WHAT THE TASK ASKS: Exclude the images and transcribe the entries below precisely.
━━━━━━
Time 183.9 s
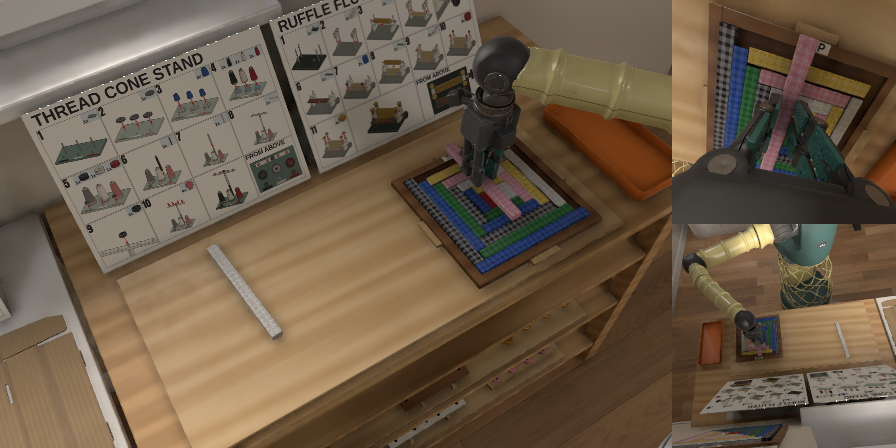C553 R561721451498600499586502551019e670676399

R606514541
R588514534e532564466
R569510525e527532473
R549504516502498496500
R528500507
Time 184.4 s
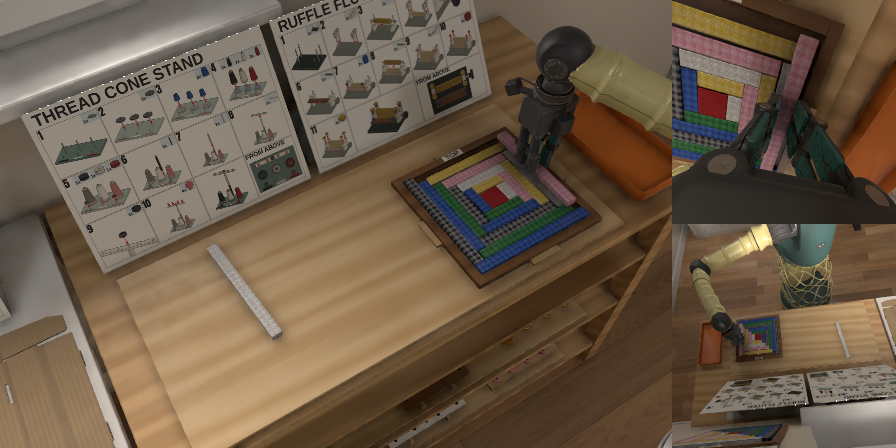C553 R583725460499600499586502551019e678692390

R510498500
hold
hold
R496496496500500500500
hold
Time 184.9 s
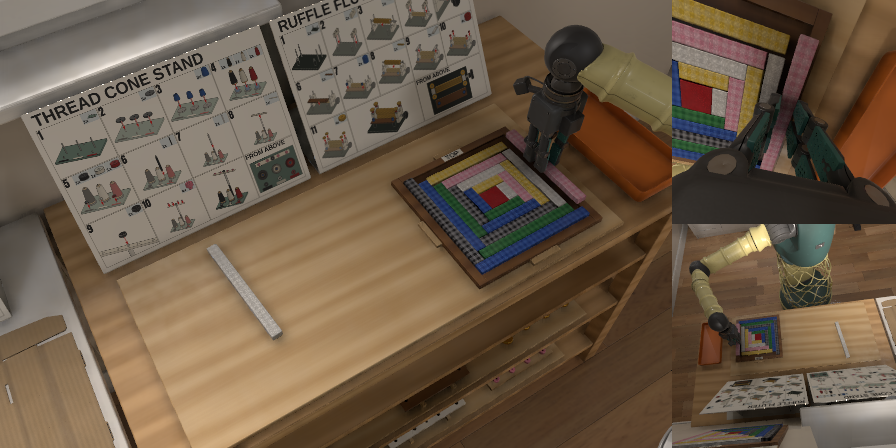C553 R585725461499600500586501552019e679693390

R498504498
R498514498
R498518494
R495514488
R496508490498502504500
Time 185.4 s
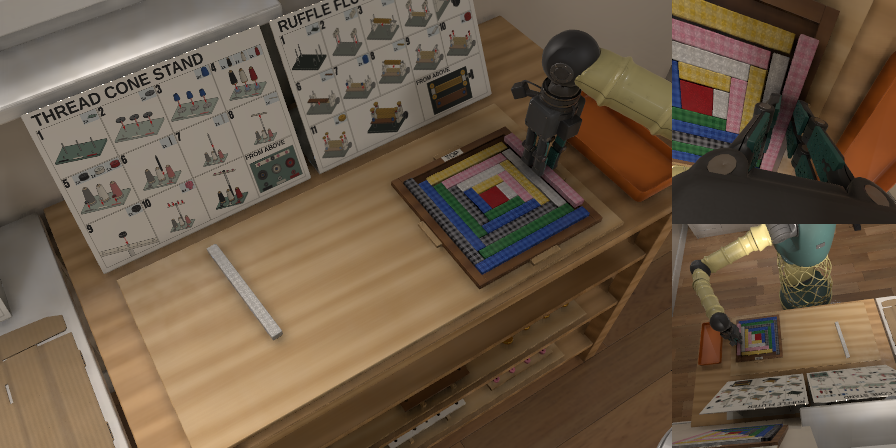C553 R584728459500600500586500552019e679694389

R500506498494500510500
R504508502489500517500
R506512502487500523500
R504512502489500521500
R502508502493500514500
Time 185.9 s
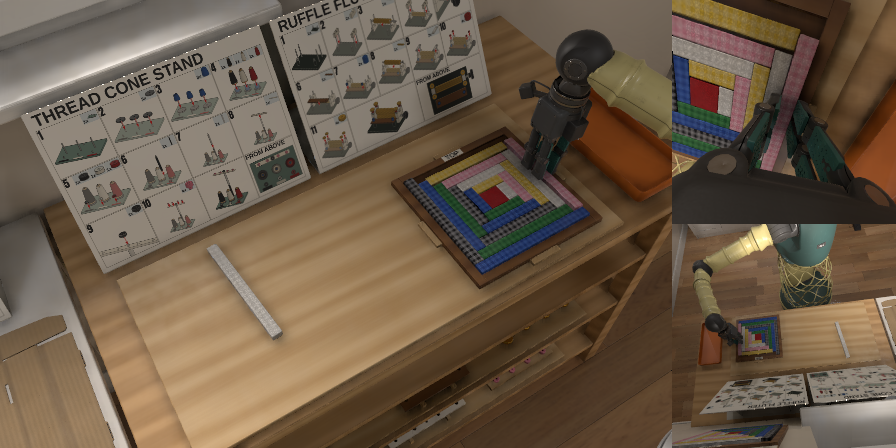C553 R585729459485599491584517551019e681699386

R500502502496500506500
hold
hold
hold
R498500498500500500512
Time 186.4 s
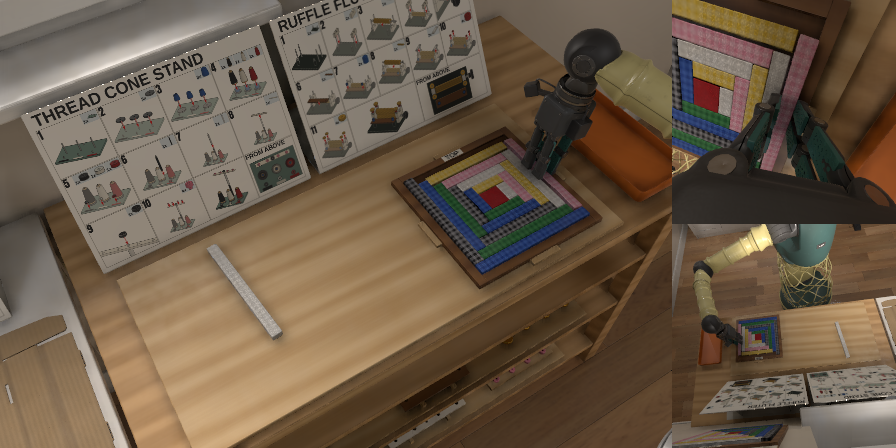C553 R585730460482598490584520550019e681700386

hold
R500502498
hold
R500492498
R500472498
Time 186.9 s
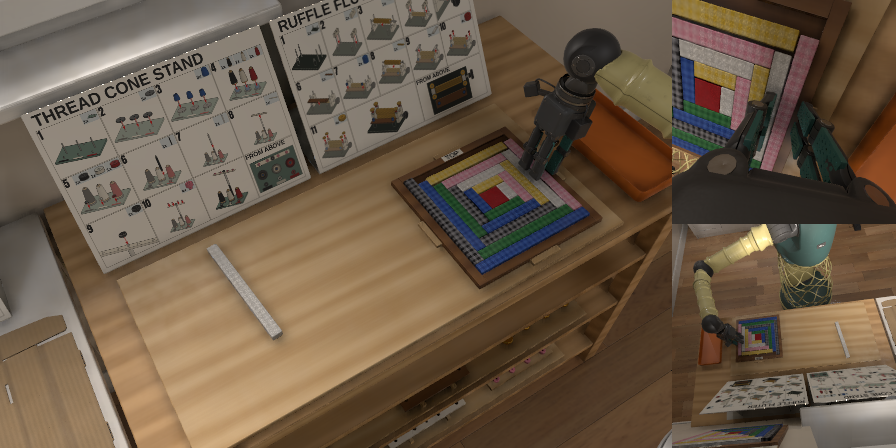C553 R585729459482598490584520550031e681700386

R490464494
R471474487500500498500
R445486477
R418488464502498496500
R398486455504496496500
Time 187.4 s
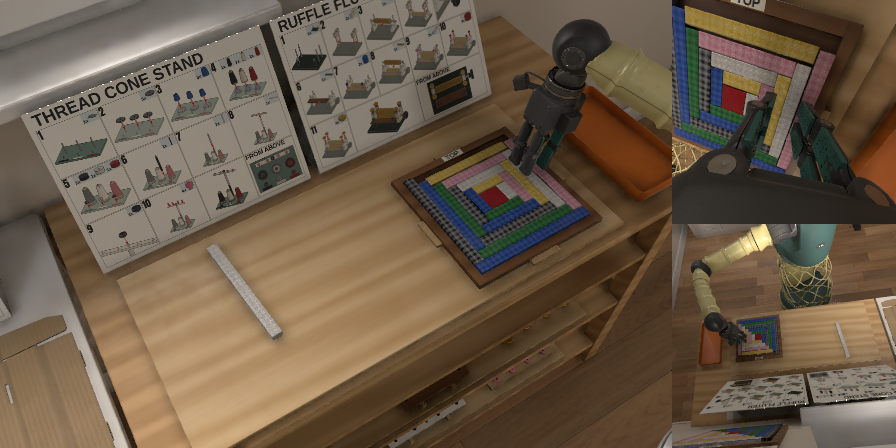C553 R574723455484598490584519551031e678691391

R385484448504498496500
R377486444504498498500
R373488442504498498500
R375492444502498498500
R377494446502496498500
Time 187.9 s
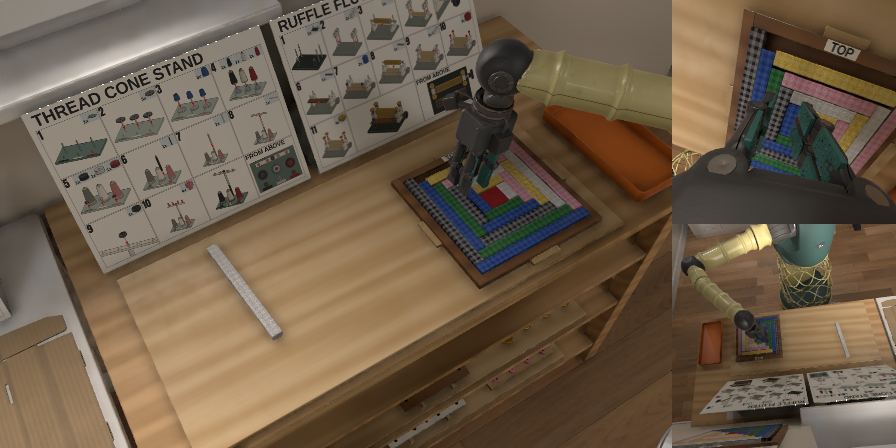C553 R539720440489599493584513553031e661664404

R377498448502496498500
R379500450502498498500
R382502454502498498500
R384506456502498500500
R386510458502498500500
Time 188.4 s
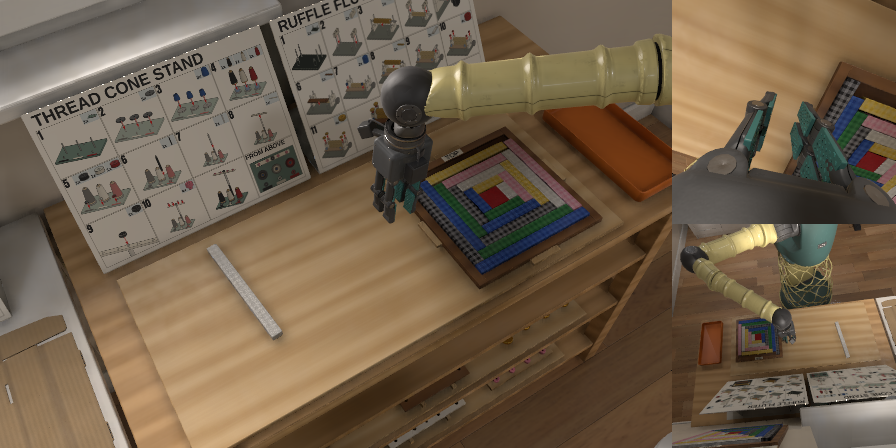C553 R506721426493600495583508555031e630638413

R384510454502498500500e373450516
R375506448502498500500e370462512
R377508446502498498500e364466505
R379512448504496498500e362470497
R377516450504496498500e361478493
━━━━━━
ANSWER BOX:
Time 183.9 s
C553 R561721451498600499586502551019e670676399

R606514541
R588514534e532564466
R569510525e527532473
R549504516502498496500
R528500507
Time 184.4 s
C553 R583725460499600499586502551019e678692390

R510498500
hold
hold
R496496496500500500500
hold
Time 184.9 s
C553 R585725461499600500586501552019e679693390

R498504498
R498514498
R498518494
R495514488
R496508490498502504500
Time 185.4 s
C553 R584728459500600500586500552019e679694389

R500506498494500510500
R504508502489500517500
R506512502487500523500
R504512502489500521500
R502508502493500514500
Time 185.9 s
C553 R585729459485599491584517551019e681699386

R500502502496500506500
hold
hold
hold
R498500498500500500512
Time 186.4 s
C553 R585730460482598490584520550019e681700386

hold
R500502498
hold
R500492498
R500472498
Time 186.9 s
C553 R585729459482598490584520550031e681700386

R490464494
R471474487500500498500
R445486477
R418488464502498496500
R398486455504496496500
Time 187.4 s
C553 R574723455484598490584519551031e678691391

R385484448504498496500
R377486444504498498500
R373488442504498498500
R375492444502498498500
R377494446502496498500
Time 187.9 s
C553 R539720440489599493584513553031e661664404

R377498448502496498500
R379500450502498498500
R382502454502498498500
R384506456502498500500
R386510458502498500500
Time 188.4 s
C553 R506721426493600495583508555031e630638413

R384510454502498500500e373450516
R375506448502498500500e370462512
R377508446502498498500e364466505
R379512448504496498500e362470497
R377516450504496498500e361478493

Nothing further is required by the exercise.